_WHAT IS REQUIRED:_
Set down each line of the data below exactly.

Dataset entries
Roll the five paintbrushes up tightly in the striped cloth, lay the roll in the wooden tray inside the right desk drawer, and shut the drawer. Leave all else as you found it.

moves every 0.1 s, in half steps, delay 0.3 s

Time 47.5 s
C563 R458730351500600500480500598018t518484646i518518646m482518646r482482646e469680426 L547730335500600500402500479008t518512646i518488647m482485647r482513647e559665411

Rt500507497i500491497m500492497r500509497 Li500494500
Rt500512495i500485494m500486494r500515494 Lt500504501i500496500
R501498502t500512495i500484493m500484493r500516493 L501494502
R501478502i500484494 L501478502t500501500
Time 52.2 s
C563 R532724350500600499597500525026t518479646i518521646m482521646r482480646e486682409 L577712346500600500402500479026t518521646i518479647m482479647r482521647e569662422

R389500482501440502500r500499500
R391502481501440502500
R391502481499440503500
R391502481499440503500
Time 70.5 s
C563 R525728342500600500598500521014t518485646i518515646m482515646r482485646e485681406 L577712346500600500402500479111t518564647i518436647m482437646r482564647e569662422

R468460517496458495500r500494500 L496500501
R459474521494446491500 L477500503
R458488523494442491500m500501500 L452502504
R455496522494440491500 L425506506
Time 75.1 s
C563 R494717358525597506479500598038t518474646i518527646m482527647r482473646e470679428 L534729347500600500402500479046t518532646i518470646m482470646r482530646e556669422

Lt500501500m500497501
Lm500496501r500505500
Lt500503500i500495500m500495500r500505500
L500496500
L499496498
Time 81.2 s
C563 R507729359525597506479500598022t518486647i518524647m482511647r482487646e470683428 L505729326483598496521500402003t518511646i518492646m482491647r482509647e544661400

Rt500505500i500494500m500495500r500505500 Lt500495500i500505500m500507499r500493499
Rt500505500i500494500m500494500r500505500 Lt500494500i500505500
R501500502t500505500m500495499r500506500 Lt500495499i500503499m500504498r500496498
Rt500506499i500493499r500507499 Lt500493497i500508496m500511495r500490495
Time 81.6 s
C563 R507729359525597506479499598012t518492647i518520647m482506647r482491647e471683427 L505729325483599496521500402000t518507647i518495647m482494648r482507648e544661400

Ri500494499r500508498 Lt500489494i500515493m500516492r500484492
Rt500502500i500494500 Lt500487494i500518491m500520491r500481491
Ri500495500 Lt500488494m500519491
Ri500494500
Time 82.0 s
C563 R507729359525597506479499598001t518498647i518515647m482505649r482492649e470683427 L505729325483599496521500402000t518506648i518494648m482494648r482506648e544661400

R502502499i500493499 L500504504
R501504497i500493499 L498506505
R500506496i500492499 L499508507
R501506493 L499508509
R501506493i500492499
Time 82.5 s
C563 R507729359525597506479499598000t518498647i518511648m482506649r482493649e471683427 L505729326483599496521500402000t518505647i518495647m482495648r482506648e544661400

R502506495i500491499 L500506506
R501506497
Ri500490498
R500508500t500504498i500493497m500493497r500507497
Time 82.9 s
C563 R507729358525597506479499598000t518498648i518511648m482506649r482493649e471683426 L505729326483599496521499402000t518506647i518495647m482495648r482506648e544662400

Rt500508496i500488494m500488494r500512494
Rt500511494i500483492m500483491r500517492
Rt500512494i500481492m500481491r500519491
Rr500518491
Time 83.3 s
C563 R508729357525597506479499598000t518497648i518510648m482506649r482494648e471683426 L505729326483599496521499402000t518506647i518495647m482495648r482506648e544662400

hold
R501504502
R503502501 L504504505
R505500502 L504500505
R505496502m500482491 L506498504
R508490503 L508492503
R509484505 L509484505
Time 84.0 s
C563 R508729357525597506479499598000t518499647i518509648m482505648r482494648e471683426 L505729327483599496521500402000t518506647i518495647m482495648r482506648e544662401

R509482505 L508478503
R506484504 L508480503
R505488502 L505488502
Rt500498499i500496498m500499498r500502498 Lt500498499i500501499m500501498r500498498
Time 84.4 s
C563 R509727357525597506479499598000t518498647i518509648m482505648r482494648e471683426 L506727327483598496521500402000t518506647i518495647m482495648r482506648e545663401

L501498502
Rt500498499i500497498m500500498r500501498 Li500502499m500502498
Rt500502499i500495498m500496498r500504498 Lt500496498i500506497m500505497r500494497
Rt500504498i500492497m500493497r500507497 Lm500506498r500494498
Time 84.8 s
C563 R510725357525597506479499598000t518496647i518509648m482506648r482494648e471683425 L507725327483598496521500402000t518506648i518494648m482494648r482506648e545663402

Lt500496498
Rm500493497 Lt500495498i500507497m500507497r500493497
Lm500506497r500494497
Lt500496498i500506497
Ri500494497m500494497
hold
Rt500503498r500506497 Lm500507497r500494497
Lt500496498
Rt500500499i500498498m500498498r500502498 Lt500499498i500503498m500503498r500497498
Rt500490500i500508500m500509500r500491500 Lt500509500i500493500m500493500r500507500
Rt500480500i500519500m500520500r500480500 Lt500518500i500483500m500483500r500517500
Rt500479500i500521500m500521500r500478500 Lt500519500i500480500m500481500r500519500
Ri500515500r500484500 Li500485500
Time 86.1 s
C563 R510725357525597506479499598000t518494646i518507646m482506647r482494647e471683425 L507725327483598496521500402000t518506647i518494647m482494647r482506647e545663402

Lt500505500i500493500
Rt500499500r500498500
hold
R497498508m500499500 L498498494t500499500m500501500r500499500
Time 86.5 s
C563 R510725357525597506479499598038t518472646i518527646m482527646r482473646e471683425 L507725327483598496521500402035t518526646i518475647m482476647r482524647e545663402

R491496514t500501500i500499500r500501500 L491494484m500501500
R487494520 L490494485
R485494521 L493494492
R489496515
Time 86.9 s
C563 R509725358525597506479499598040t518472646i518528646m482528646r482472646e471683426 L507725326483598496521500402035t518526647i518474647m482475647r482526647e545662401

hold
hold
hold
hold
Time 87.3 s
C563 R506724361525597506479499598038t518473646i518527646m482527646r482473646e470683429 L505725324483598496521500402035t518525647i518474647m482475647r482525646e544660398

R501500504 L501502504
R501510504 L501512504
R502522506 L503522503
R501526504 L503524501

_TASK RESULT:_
Roll the five paintbrushes up tightly in the striped cloth, lay the roll in the wooden tray inside the right desk drawer, and shut the drawer. Leave all else as you found it.

moves every 0.1 s, in half steps, delay 0.3 s

Time 47.5 s
C563 R458730351500600500480500598018t518484646i518518646m482518646r482482646e469680426 L547730335500600500402500479008t518512646i518488647m482485647r482513647e559665411

Rt500507497i500491497m500492497r500509497 Li500494500
Rt500512495i500485494m500486494r500515494 Lt500504501i500496500
R501498502t500512495i500484493m500484493r500516493 L501494502
R501478502i500484494 L501478502t500501500
Time 52.2 s
C563 R532724350500600499597500525026t518479646i518521646m482521646r482480646e486682409 L577712346500600500402500479026t518521646i518479647m482479647r482521647e569662422

R389500482501440502500r500499500
R391502481501440502500
R391502481499440503500
R391502481499440503500
Time 70.5 s
C563 R525728342500600500598500521014t518485646i518515646m482515646r482485646e485681406 L577712346500600500402500479111t518564647i518436647m482437646r482564647e569662422

R468460517496458495500r500494500 L496500501
R459474521494446491500 L477500503
R458488523494442491500m500501500 L452502504
R455496522494440491500 L425506506
Time 75.1 s
C563 R494717358525597506479500598038t518474646i518527646m482527647r482473646e470679428 L534729347500600500402500479046t518532646i518470646m482470646r482530646e556669422

Lt500501500m500497501
Lm500496501r500505500
Lt500503500i500495500m500495500r500505500
L500496500
L499496498
Time 81.2 s
C563 R507729359525597506479500598022t518486647i518524647m482511647r482487646e470683428 L505729326483598496521500402003t518511646i518492646m482491647r482509647e544661400

Rt500505500i500494500m500495500r500505500 Lt500495500i500505500m500507499r500493499
Rt500505500i500494500m500494500r500505500 Lt500494500i500505500
R501500502t500505500m500495499r500506500 Lt500495499i500503499m500504498r500496498
Rt500506499i500493499r500507499 Lt500493497i500508496m500511495r500490495
Time 81.6 s
C563 R507729359525597506479499598012t518492647i518520647m482506647r482491647e471683427 L505729325483599496521500402000t518507647i518495647m482494648r482507648e544661400

Ri500494499r500508498 Lt500489494i500515493m500516492r500484492
Rt500502500i500494500 Lt500487494i500518491m500520491r500481491
Ri500495500 Lt500488494m500519491
Ri500494500
Time 82.0 s
C563 R507729359525597506479499598001t518498647i518515647m482505649r482492649e470683427 L505729325483599496521500402000t518506648i518494648m482494648r482506648e544661400

R502502499i500493499 L500504504
R501504497i500493499 L498506505
R500506496i500492499 L499508507
R501506493 L499508509
R501506493i500492499
Time 82.5 s
C563 R507729359525597506479499598000t518498647i518511648m482506649r482493649e471683427 L505729326483599496521500402000t518505647i518495647m482495648r482506648e544661400

R502506495i500491499 L500506506
R501506497
Ri500490498
R500508500t500504498i500493497m500493497r500507497
Time 82.9 s
C563 R507729358525597506479499598000t518498648i518511648m482506649r482493649e471683426 L505729326483599496521499402000t518506647i518495647m482495648r482506648e544662400

Rt500508496i500488494m500488494r500512494
Rt500511494i500483492m500483491r500517492
Rt500512494i500481492m500481491r500519491
Rr500518491
Time 83.3 s
C563 R508729357525597506479499598000t518497648i518510648m482506649r482494648e471683426 L505729326483599496521499402000t518506647i518495647m482495648r482506648e544662400

hold
R501504502
R503502501 L504504505
R505500502 L504500505
R505496502m500482491 L506498504
R508490503 L508492503
R509484505 L509484505
Time 84.0 s
C563 R508729357525597506479499598000t518499647i518509648m482505648r482494648e471683426 L505729327483599496521500402000t518506647i518495647m482495648r482506648e544662401

R509482505 L508478503
R506484504 L508480503
R505488502 L505488502
Rt500498499i500496498m500499498r500502498 Lt500498499i500501499m500501498r500498498
Time 84.4 s
C563 R509727357525597506479499598000t518498647i518509648m482505648r482494648e471683426 L506727327483598496521500402000t518506647i518495647m482495648r482506648e545663401

L501498502
Rt500498499i500497498m500500498r500501498 Li500502499m500502498
Rt500502499i500495498m500496498r500504498 Lt500496498i500506497m500505497r500494497
Rt500504498i500492497m500493497r500507497 Lm500506498r500494498
Time 84.8 s
C563 R510725357525597506479499598000t518496647i518509648m482506648r482494648e471683425 L507725327483598496521500402000t518506648i518494648m482494648r482506648e545663402

Lt500496498
Rm500493497 Lt500495498i500507497m500507497r500493497
Lm500506497r500494497
Lt500496498i500506497
Ri500494497m500494497
hold
Rt500503498r500506497 Lm500507497r500494497
Lt500496498
Rt500500499i500498498m500498498r500502498 Lt500499498i500503498m500503498r500497498
Rt500490500i500508500m500509500r500491500 Lt500509500i500493500m500493500r500507500
Rt500480500i500519500m500520500r500480500 Lt500518500i500483500m500483500r500517500
Rt500479500i500521500m500521500r500478500 Lt500519500i500480500m500481500r500519500
Ri500515500r500484500 Li500485500
Time 86.1 s
C563 R510725357525597506479499598000t518494646i518507646m482506647r482494647e471683425 L507725327483598496521500402000t518506647i518494647m482494647r482506647e545663402

Lt500505500i500493500
Rt500499500r500498500
hold
R497498508m500499500 L498498494t500499500m500501500r500499500
Time 86.5 s
C563 R510725357525597506479499598038t518472646i518527646m482527646r482473646e471683425 L507725327483598496521500402035t518526646i518475647m482476647r482524647e545663402

R491496514t500501500i500499500r500501500 L491494484m500501500
R487494520 L490494485
R485494521 L493494492
R489496515
Time 86.9 s
C563 R509725358525597506479499598040t518472646i518528646m482528646r482472646e471683426 L507725326483598496521500402035t518526647i518474647m482475647r482526647e545662401

hold
hold
hold
hold
Time 87.3 s
C563 R506724361525597506479499598038t518473646i518527646m482527646r482473646e470683429 L505725324483598496521500402035t518525647i518474647m482475647r482525646e544660398

R501500504 L501502504
R501510504 L501512504
R502522506 L503522503
R501526504 L503524501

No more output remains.